New track hubs have been created for more than 900 public RNA-Seq studies, totaling more than 16,000 tracks across 35 plant species (read more).
Looking for a plant protein? There is now a new fast protein sequence search in Ensembl Plants, using the Hidden Markov Models (using the search tool HMMER). Just click on the 'HMMER' link in the Ensembl Plants banner (or go directly from here), and add your query sequence in plain text or FASTA format.
Release 31 adds new variation data from Jeffares et al (2015). This covers the 57 strains that were identified to account 99.6% of all SNP in the Schizosaccharomyces pombe genome. It identifies more than 170,000 SNPs and over 14,000 insertion and deletion events.
A training course on the Bioinformatics of Plants and Plant Pathogens will be held at EBI from 23rd-25th June, 2016. Please click here for more details and to register.
We're surveying our users to find out more about what you use Ensembl Genomes for, what we do well and what we could do better. The survey should take up only a few minutes of your time, and your answers will be very useful to us: please follow the link to participate https://www.surveymonkey.com/s/HV5T5HZ and feel free to share the link with other users of our service. Thank you!
From release 27 onwards, the Ensembl Genomes BLAST service uses NCBI Blast+ in place of WUBLAST. Please contact us if you have any questions about this change.
The "virtual" mart names used to identify our live BioMarts will change in release 31 to no longer include the version e.g. protists_mart instead of protists_mart_31. This is to make re-use of URLs etc. easier.
As the amount of data in each release of Ensembl Genomes increases, it has become necessary to restrict the number of past releases available on our public MySQL server (mysql-eg-publicsql.ebi.ac.uk).
Shortly before the release 27 of Ensembl Genomes in June 2015, all databases from all releases prior to release 18 will be removed. With each subsequent release, data from the oldest release will be removed at release time, leaving data from the most recent 10 releases only. The removal of each release will be announced with the intentions for the new release approximately 2 months in advance.

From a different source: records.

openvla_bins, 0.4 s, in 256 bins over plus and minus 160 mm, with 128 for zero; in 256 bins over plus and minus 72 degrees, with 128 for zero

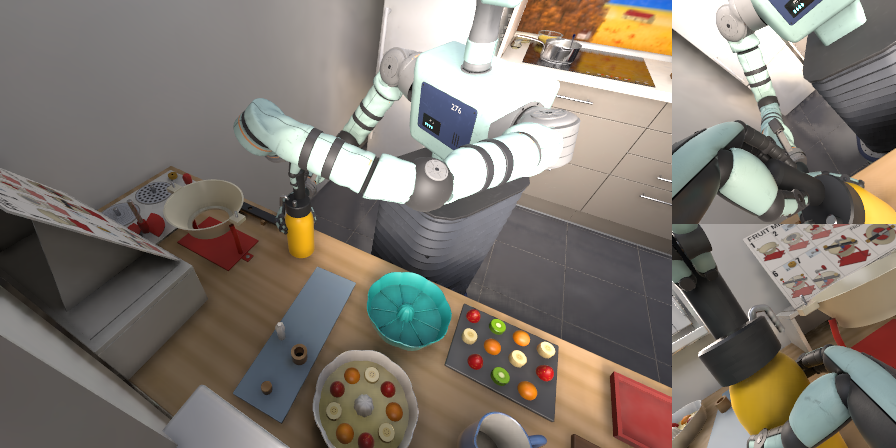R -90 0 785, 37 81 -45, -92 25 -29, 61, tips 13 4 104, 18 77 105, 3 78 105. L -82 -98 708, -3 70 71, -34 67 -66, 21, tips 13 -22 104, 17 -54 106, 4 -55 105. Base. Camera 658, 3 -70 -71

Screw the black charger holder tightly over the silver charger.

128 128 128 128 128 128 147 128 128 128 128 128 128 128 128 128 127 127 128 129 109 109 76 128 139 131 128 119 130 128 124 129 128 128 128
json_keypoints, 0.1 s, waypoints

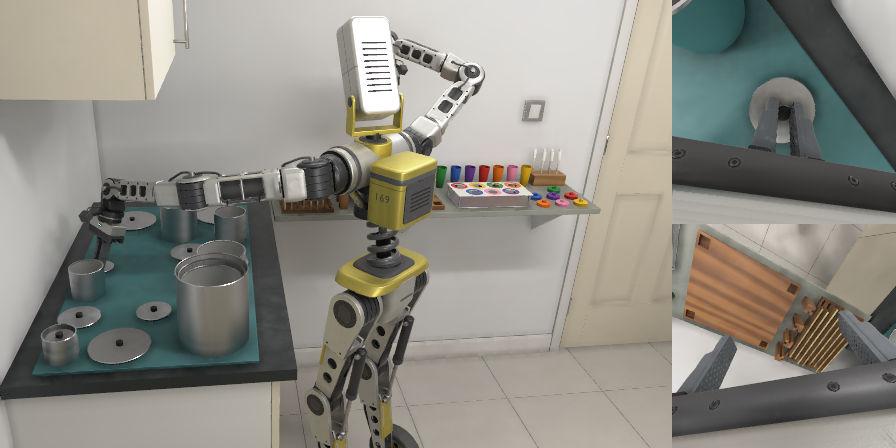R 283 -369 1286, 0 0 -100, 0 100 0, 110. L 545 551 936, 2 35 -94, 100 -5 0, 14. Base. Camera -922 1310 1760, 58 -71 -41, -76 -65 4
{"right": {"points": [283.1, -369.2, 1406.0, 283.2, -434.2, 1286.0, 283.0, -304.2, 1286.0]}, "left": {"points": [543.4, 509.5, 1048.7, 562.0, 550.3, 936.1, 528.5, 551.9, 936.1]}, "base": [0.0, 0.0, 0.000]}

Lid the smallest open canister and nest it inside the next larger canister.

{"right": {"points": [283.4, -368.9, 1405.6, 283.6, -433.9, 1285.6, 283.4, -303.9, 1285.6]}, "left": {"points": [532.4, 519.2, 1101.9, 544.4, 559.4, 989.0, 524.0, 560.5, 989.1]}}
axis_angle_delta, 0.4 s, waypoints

Please note that the data available from our FTP site will be unaffected by this change in policy, with data from all releases of Ensembl Genomes remaining available in all supported formats, including full MySQL dumps.
Ensembl Bacteria has been updated to include the latest versions of 39,584 genomes (39,183 bacteria and 401 archaea) from the INSDC archives.
There are legs and tentacles everywhere in this release of Ensembl Metazoa, as ten new species scuttle, swim and slither into our databases. From the tiny Antarctic midge to the charismatic California two-spot octopus, the new species represent the taxonomic diversity of metazoa. There are dog and rat parasites (the itch mite and a nematode), and species that are significant problems for agriculture (Australian sheep blowfly) and aquaculture (the salmon louse and a myxosporean). The common bumblebee is cute and fuzzy (and an important pollinator), a brachiopod represents a new phylum in Ensembl Metazoa, and the African social velvet spider is a fascinating model of sociality, as well as being the first spider genome.
As if all that wasn't enough, we have updated the gene sets for two ants (the leafcutter ant and the red fire ant) and the two-spotted spider mite. The latest gene set updates from VectorBase and WormBase have also been incorporated into this release.
This release of Ensembl Plants includes approximately 350,000 new rice variations across 3,000 rice accessions from 89 different countries as well as track hubs for more than 900 public RNA-Seq studies, totaling more than 16,000 tracks across 35 different plant species (read more). More new exciting features are listed here.
Ensembl Protists is now updated to 158 genomes from 104 species containing 1,705,794 protein coding genes. With the addition of Opisthokonts, Monosiga brevicollis genome in pan taxonomic compara (example), we have comparative analysis with protists representatives from all the major Eukaryotic clades.